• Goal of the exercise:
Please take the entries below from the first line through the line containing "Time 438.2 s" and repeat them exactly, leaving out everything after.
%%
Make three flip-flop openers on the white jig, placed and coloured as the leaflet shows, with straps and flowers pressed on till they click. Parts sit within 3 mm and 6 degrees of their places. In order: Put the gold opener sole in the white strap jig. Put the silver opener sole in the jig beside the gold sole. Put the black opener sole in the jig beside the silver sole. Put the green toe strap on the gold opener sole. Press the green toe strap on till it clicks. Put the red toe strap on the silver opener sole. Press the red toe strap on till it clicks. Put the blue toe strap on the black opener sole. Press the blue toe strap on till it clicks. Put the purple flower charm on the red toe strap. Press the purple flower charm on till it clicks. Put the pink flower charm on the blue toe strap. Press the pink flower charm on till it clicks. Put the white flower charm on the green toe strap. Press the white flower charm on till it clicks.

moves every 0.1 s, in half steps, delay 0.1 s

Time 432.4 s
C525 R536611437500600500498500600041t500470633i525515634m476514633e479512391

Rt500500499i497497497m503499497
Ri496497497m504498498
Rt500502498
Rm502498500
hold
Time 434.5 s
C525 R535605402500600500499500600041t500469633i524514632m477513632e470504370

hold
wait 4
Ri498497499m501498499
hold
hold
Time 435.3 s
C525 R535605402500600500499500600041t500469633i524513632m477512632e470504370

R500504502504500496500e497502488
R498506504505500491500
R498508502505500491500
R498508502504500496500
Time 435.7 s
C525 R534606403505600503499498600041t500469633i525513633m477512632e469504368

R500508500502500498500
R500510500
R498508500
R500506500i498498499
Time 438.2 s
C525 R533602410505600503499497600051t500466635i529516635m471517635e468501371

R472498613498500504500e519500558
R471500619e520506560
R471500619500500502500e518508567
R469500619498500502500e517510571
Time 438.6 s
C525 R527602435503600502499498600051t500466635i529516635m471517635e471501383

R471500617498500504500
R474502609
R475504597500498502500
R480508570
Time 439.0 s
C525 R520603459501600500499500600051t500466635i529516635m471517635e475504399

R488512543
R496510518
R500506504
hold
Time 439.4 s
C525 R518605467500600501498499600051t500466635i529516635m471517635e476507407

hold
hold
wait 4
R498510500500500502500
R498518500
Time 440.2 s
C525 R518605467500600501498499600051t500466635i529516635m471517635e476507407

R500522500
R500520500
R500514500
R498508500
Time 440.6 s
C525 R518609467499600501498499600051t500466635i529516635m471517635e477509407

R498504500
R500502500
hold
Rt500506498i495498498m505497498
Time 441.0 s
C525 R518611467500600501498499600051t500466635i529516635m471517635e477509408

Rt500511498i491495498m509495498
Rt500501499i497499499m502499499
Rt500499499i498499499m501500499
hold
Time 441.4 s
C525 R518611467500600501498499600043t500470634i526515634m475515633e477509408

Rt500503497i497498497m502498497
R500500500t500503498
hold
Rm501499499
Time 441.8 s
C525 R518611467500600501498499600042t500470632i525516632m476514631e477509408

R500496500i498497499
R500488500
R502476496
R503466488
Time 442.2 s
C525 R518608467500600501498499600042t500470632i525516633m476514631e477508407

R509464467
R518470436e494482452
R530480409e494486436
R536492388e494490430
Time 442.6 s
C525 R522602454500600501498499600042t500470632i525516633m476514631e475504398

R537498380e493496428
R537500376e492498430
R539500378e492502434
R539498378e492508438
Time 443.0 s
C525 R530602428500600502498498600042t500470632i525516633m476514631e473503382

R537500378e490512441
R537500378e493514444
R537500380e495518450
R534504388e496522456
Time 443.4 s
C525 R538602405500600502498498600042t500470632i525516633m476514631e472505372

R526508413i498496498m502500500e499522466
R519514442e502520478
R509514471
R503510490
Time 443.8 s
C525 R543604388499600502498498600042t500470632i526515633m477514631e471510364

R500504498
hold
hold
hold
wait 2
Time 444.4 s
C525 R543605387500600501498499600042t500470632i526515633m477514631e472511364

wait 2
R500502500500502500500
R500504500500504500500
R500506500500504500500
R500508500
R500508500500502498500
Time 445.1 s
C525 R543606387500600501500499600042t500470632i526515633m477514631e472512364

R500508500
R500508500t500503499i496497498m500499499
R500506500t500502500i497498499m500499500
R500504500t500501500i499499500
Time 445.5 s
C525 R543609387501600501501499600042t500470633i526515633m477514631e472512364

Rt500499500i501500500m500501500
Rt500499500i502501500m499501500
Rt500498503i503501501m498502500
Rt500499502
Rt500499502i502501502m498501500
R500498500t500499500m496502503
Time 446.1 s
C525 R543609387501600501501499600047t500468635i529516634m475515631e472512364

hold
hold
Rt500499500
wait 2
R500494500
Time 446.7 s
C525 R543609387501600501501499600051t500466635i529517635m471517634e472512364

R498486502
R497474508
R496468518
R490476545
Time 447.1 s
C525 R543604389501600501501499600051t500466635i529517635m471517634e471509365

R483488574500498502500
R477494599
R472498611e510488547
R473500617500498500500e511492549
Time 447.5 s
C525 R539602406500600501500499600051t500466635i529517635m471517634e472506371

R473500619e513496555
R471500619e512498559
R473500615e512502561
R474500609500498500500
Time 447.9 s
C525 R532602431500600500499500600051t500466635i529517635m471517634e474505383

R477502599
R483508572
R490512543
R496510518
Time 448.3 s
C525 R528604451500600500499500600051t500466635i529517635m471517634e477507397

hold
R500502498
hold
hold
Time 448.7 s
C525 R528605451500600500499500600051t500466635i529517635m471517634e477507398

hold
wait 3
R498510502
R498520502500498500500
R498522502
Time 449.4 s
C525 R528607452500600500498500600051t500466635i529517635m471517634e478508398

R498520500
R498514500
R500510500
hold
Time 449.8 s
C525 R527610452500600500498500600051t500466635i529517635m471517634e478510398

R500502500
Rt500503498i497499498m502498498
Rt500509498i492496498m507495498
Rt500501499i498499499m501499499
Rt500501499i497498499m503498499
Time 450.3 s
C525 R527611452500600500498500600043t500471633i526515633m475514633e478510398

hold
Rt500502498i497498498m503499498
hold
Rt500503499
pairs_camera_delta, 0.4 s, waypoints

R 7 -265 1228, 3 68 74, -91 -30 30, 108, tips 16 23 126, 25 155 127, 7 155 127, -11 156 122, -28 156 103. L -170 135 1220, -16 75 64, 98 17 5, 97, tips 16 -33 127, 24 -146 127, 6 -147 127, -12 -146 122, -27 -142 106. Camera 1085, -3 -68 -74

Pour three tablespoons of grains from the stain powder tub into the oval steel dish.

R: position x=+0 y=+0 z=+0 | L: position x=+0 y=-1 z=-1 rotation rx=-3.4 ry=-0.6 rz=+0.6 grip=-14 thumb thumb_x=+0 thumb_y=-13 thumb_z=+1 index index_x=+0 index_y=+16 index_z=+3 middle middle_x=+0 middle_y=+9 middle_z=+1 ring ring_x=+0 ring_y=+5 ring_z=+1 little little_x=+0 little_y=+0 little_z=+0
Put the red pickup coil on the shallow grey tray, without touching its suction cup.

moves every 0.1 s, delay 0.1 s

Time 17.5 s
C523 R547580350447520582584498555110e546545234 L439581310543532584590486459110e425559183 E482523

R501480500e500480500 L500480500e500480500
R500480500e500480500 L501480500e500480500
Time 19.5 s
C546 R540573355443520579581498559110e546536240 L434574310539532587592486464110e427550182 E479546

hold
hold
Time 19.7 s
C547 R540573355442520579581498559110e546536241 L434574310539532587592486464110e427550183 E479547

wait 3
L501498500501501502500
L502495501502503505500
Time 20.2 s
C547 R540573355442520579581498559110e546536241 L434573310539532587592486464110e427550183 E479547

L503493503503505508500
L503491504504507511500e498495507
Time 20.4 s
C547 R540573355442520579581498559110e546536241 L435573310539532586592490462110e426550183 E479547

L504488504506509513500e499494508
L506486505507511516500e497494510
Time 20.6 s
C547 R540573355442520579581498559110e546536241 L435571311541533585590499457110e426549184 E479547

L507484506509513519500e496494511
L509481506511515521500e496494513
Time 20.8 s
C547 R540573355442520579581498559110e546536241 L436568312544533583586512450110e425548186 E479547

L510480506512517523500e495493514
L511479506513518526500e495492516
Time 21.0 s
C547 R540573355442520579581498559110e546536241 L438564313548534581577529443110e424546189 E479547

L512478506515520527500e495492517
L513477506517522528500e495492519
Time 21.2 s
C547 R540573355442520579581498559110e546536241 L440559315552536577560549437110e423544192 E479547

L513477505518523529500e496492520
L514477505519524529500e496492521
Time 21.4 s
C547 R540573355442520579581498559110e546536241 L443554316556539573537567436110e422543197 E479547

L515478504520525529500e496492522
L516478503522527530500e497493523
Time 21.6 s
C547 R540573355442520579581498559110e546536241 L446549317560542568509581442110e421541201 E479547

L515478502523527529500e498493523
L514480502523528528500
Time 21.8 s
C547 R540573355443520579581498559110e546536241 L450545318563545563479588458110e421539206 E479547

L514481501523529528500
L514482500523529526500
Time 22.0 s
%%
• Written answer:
Make three flip-flop openers on the white jig, placed and coloured as the leaflet shows, with straps and flowers pressed on till they click. Parts sit within 3 mm and 6 degrees of their places. In order: Put the gold opener sole in the white strap jig. Put the silver opener sole in the jig beside the gold sole. Put the black opener sole in the jig beside the silver sole. Put the green toe strap on the gold opener sole. Press the green toe strap on till it clicks. Put the red toe strap on the silver opener sole. Press the red toe strap on till it clicks. Put the blue toe strap on the black opener sole. Press the blue toe strap on till it clicks. Put the purple flower charm on the red toe strap. Press the purple flower charm on till it clicks. Put the pink flower charm on the blue toe strap. Press the pink flower charm on till it clicks. Put the white flower charm on the green toe strap. Press the white flower charm on till it clicks.

moves every 0.1 s, in half steps, delay 0.1 s

Time 432.4 s
C525 R536611437500600500498500600041t500470633i525515634m476514633e479512391

Rt500500499i497497497m503499497
Ri496497497m504498498
Rt500502498
Rm502498500
hold
Time 434.5 s
C525 R535605402500600500499500600041t500469633i524514632m477513632e470504370

hold
wait 4
Ri498497499m501498499
hold
hold
Time 435.3 s
C525 R535605402500600500499500600041t500469633i524513632m477512632e470504370

R500504502504500496500e497502488
R498506504505500491500
R498508502505500491500
R498508502504500496500
Time 435.7 s
C525 R534606403505600503499498600041t500469633i525513633m477512632e469504368

R500508500502500498500
R500510500
R498508500
R500506500i498498499
Time 438.2 s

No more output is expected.